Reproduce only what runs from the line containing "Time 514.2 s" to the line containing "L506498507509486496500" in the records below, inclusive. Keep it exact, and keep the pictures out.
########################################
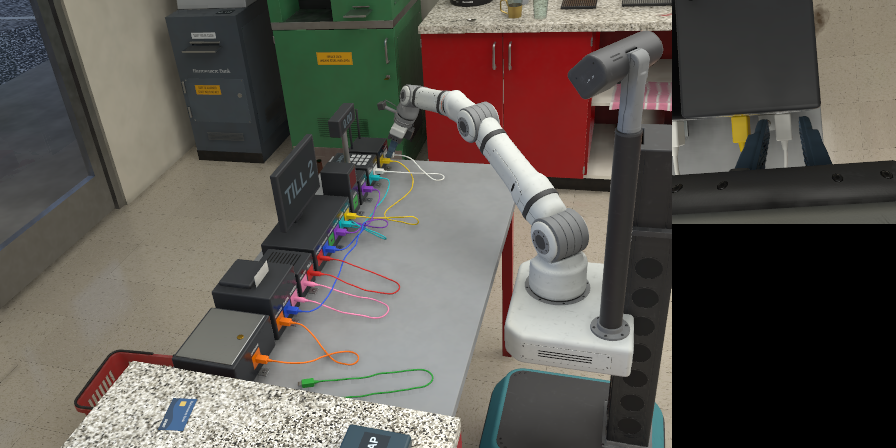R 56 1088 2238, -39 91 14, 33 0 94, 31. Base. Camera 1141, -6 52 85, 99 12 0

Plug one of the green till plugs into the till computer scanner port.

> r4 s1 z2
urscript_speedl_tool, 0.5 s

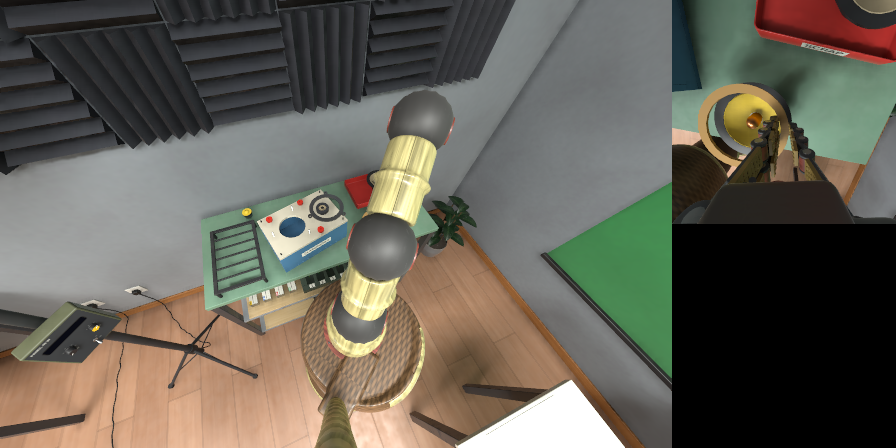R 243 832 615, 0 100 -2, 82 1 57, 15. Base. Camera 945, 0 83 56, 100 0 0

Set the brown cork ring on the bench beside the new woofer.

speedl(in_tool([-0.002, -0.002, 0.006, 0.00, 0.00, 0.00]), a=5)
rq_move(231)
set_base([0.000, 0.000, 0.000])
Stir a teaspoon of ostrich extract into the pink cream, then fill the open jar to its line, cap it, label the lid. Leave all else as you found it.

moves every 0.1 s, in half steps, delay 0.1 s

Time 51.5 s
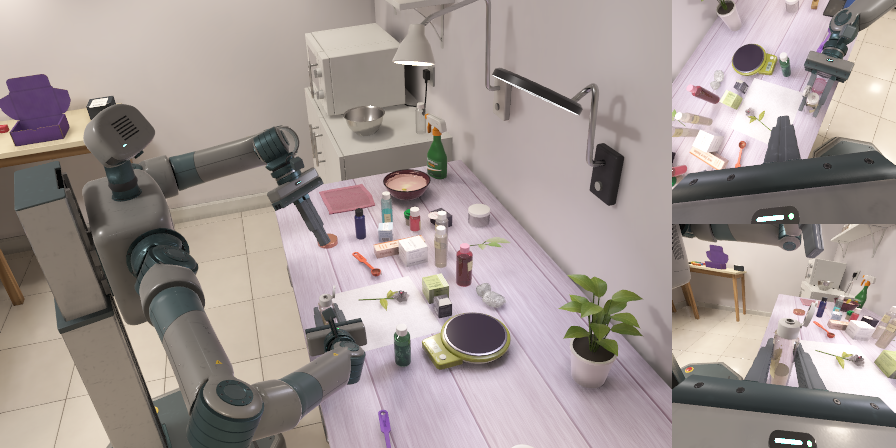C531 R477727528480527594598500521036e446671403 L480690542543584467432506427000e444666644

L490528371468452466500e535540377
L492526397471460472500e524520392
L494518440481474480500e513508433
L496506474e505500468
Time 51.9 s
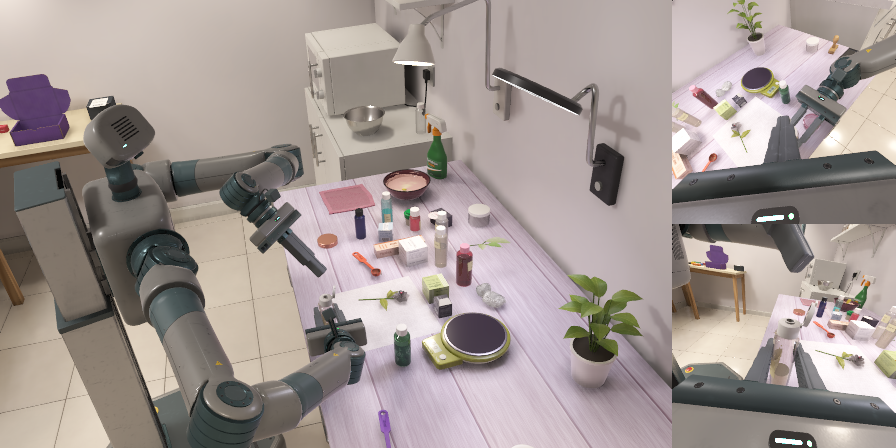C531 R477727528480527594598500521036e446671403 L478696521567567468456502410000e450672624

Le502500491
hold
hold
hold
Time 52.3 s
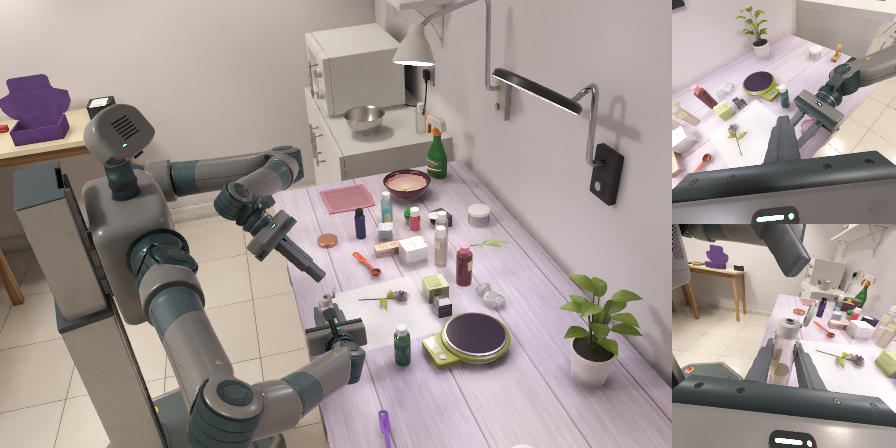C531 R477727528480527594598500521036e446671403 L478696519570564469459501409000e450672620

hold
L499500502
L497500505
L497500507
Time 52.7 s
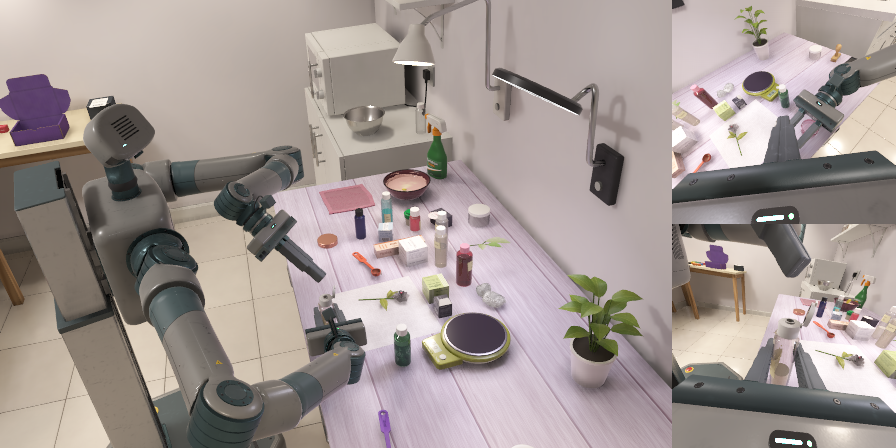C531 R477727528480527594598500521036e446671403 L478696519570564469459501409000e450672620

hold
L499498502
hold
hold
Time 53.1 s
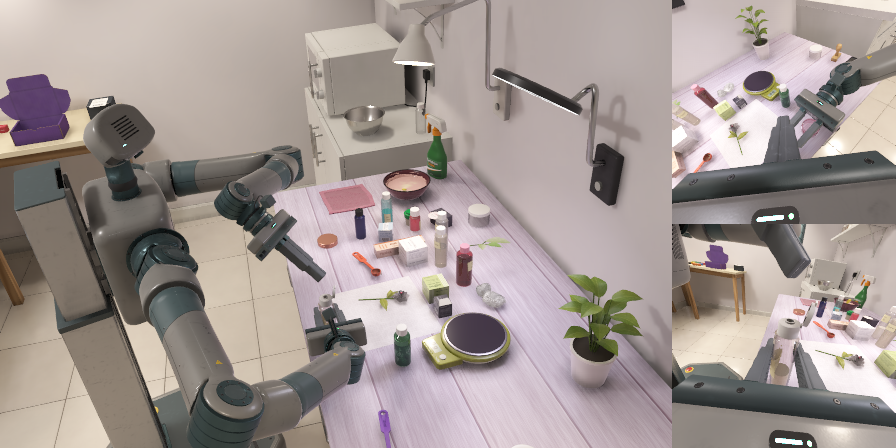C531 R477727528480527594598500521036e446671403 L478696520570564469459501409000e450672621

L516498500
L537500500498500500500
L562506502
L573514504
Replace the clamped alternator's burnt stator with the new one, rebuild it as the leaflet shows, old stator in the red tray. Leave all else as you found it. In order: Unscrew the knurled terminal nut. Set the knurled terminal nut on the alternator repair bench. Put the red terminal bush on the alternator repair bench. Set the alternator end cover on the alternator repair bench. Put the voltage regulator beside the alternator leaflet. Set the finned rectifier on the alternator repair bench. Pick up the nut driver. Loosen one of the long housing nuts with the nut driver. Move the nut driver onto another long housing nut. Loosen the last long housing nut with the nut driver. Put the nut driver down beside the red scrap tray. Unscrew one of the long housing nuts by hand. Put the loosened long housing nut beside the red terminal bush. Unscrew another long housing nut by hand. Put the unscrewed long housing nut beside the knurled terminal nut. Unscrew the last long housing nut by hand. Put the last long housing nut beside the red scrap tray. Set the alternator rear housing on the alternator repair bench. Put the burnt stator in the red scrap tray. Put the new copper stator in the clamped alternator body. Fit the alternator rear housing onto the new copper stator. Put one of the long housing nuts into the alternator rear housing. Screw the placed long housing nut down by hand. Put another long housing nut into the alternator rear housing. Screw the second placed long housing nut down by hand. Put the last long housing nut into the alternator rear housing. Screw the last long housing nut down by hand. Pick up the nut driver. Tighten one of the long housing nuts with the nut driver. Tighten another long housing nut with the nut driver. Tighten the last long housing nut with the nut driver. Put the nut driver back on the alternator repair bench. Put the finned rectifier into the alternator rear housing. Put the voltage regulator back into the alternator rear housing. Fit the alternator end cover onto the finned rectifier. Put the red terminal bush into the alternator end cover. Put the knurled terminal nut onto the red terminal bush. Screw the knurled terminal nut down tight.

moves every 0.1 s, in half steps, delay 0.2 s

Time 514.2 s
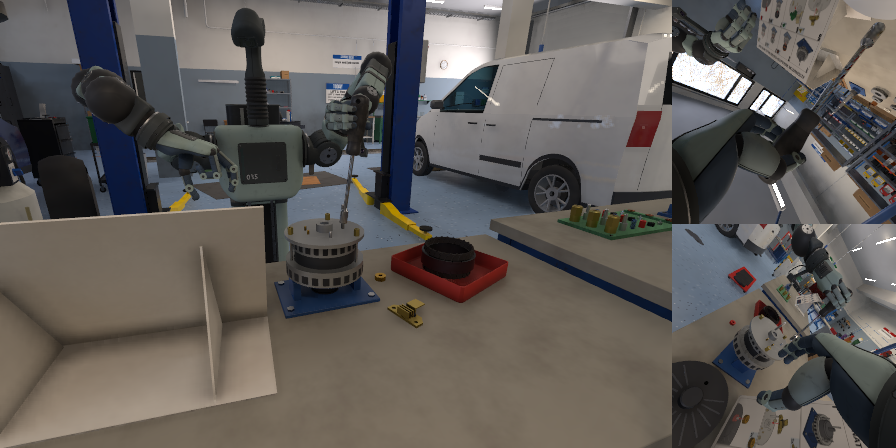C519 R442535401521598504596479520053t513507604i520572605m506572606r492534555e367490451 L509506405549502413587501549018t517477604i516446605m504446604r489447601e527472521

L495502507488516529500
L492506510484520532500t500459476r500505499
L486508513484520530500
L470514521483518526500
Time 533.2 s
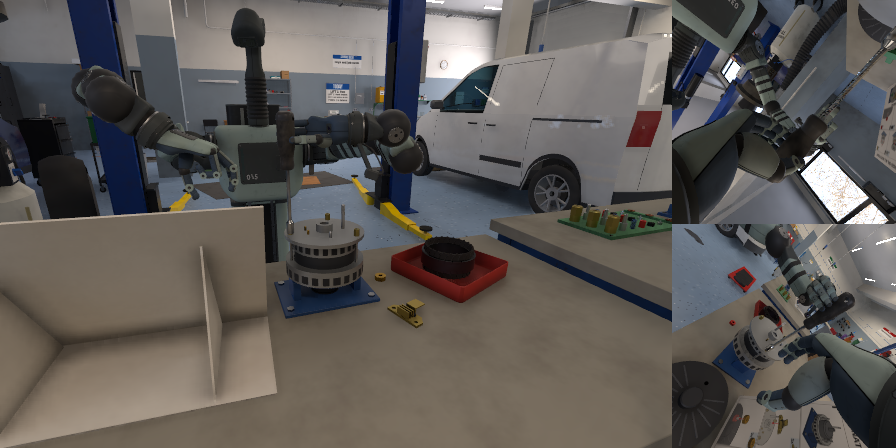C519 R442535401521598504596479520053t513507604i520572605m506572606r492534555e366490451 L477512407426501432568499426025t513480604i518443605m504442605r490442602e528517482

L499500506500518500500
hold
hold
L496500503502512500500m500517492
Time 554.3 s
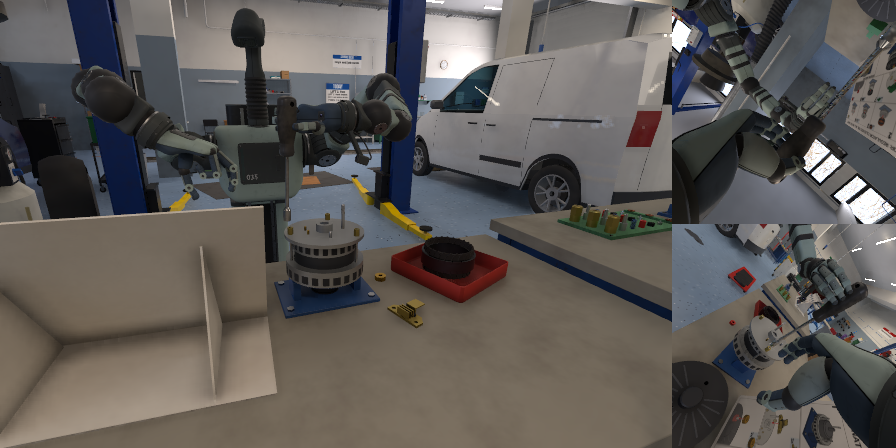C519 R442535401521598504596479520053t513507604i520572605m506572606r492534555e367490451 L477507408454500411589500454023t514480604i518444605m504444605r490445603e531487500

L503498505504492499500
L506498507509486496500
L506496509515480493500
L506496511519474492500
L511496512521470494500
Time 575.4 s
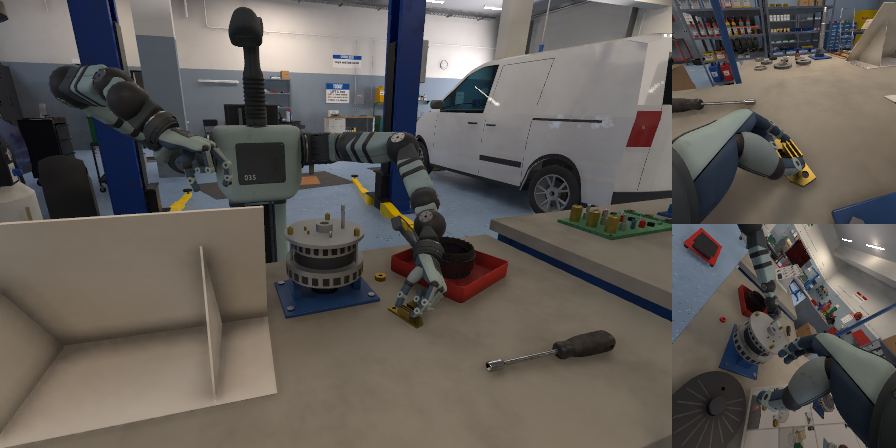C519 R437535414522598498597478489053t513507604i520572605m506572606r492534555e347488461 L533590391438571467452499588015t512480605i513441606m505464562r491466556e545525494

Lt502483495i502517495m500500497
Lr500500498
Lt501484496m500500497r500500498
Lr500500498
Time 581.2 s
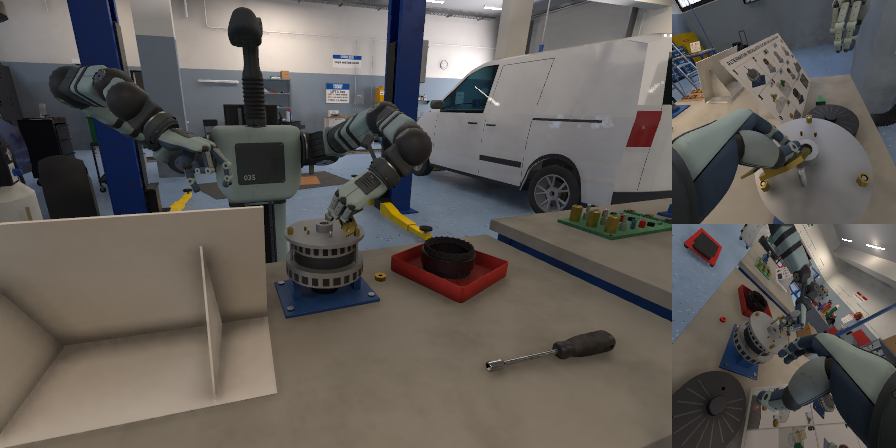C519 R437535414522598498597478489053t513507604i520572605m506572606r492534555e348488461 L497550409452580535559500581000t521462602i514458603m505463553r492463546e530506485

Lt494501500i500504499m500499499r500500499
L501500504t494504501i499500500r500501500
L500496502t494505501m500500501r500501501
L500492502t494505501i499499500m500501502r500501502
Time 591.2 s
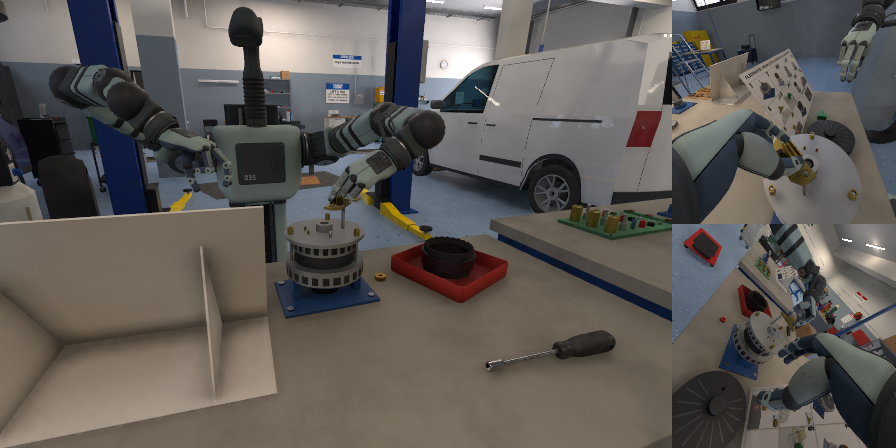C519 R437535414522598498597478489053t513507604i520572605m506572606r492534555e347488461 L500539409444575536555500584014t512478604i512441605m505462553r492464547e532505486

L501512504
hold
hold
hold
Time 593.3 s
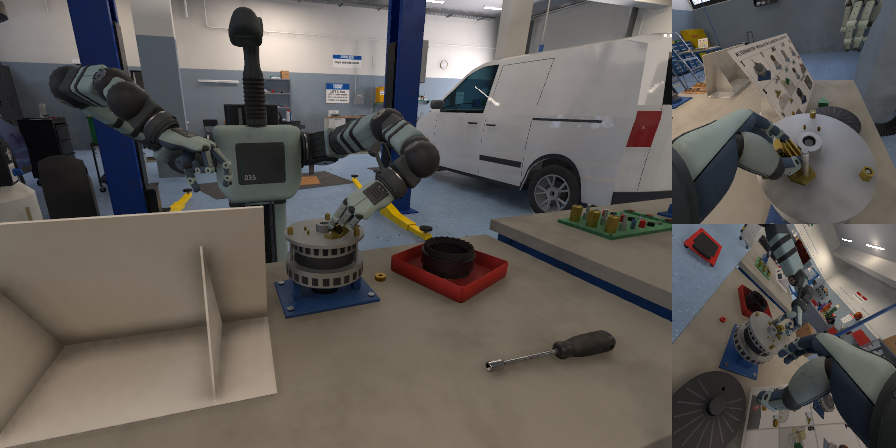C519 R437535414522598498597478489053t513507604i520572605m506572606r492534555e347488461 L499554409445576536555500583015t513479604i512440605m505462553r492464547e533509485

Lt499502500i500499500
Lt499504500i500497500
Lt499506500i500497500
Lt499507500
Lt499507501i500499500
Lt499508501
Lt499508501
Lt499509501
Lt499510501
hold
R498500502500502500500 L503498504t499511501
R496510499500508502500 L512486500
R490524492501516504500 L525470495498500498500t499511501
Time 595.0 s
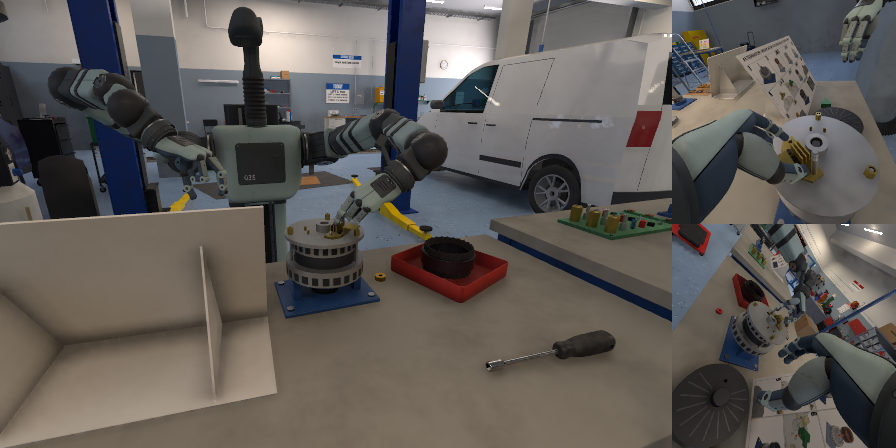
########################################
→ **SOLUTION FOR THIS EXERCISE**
Time 514.2 s
C519 R442535401521598504596479520053t513507604i520572605m506572606r492534555e367490451 L509506405549502413587501549018t517477604i516446605m504446604r489447601e527472521

L495502507488516529500
L492506510484520532500t500459476r500505499
L486508513484520530500
L470514521483518526500
Time 533.2 s
C519 R442535401521598504596479520053t513507604i520572605m506572606r492534555e366490451 L477512407426501432568499426025t513480604i518443605m504442605r490442602e528517482

L499500506500518500500
hold
hold
L496500503502512500500m500517492
Time 554.3 s
C519 R442535401521598504596479520053t513507604i520572605m506572606r492534555e367490451 L477507408454500411589500454023t514480604i518444605m504444605r490445603e531487500

L503498505504492499500
L506498507509486496500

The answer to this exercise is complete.